Among the candidate genes that influence root architecture, we are mainly studying the so-called LOB (lateral organ boundary) domain transcription factor (TF) gene family of purple false brome (B. distachyon), which consists of 28 members (LBD genes) in this species, and their basic expression characterization has been performed in recent years. We screened for LBD genes that exhibit altered expression in segments of the root during thermo-morphogenic changes. We are currently investigating the interactions of LBD proteins mainly by computer modelling, but we also want to explore their possible phosphorylation by the cyclin/cdk complex, which requires the study of CDK/cyclin and E2F/RB regulatory pathways in Brachypodium too. We plan to characterize LBD mutants phenotypically and to analyze the expression of cell cycle regulatory genes and LOB domain transcription factor genes in these mutants.

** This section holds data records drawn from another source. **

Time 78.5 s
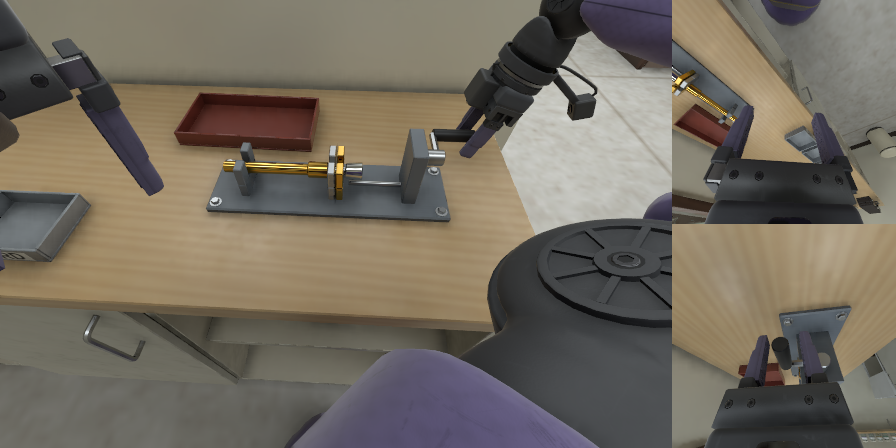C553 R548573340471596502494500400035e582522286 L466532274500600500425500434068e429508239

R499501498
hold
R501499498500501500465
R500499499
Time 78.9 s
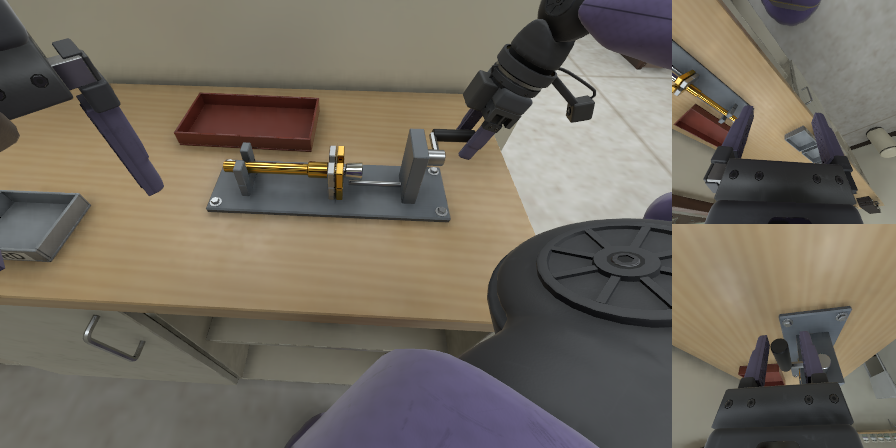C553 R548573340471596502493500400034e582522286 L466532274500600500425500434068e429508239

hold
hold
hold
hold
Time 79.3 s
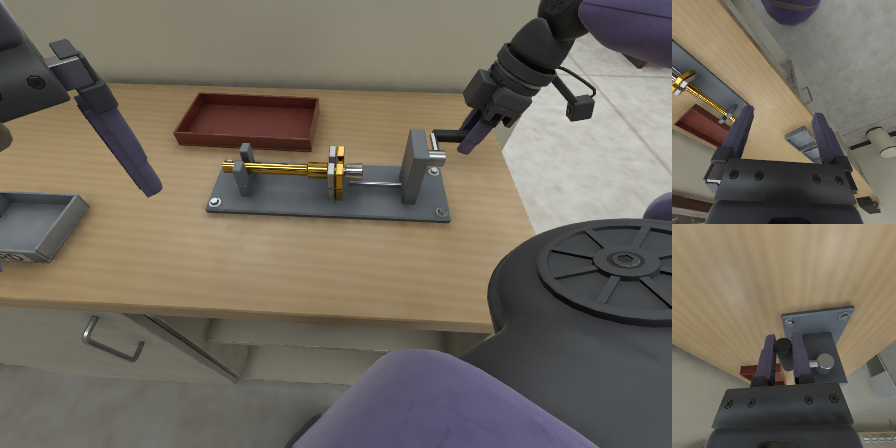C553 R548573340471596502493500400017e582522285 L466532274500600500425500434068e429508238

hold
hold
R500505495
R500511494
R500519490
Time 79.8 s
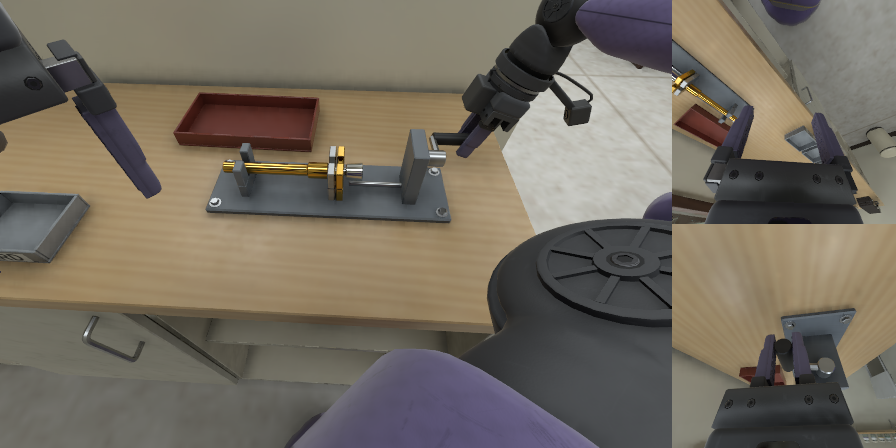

The expected results may contribute significantly to our knowledge in the field of plant developmental biology. Despite the fact that Arabidopsis developmental biology has shown tremendous advances as a dicotyledonous plant, many questions remain unanswered with this excellent model plant. In addition, it is well known, partly thanks to our previous results, that there are substantial differences in cell cycle regulation between monocots and dicots. This fact also necessitates the use of a monocot model, so that we can compare the results with those obtained on Arabidopsis. Understanding the molecular genetic background of root development is also of high importance from a practical point of view. Brachypodium, as a closely related model plant for wheat, barley, and rye, allows us to apply the knowledge we have acquired on this small, fast-growing, and simple grass to the above crops of great agronomic importance.

Purple false brome plants (Brachypodium distachyon) at vegetative and flowering stage, grown in plant growth chamber.